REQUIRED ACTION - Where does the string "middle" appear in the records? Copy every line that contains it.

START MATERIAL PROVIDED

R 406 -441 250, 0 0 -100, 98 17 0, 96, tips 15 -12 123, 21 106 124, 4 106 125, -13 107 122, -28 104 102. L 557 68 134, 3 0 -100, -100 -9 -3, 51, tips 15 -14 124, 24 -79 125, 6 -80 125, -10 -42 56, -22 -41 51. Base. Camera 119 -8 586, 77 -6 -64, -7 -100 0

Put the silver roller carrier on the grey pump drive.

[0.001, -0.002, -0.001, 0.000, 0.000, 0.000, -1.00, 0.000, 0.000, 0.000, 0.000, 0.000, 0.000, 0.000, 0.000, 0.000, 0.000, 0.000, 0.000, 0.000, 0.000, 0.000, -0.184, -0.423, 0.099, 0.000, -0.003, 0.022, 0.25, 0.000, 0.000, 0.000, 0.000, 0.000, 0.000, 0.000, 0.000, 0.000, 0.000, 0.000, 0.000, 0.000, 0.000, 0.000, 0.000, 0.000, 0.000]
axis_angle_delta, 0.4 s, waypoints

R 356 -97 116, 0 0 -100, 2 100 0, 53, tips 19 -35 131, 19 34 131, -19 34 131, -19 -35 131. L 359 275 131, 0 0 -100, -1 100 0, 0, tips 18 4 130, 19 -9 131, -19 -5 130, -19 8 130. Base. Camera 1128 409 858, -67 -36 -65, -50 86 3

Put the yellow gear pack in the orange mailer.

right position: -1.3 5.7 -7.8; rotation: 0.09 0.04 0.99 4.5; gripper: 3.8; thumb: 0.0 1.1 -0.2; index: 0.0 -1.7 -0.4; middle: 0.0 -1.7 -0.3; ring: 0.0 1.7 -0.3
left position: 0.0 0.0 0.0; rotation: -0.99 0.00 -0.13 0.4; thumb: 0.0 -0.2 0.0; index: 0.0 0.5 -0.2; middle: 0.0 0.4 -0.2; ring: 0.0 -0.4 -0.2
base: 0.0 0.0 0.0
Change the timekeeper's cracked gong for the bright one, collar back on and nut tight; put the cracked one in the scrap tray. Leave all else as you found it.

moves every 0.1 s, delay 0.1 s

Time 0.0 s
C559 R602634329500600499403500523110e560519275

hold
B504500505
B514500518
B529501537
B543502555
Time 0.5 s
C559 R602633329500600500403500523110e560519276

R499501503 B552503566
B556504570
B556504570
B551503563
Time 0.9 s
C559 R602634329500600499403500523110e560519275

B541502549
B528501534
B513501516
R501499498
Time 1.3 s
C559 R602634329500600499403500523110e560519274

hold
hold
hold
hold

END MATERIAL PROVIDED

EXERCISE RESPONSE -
right position: -1.3 5.7 -7.8; rotation: 0.09 0.04 0.99 4.5; gripper: 3.8; thumb: 0.0 1.1 -0.2; index: 0.0 -1.7 -0.4; middle: 0.0 -1.7 -0.3; ring: 0.0 1.7 -0.3
left position: 0.0 0.0 0.0; rotation: -0.99 0.00 -0.13 0.4; thumb: 0.0 -0.2 0.0; index: 0.0 0.5 -0.2; middle: 0.0 0.4 -0.2; ring: 0.0 -0.4 -0.2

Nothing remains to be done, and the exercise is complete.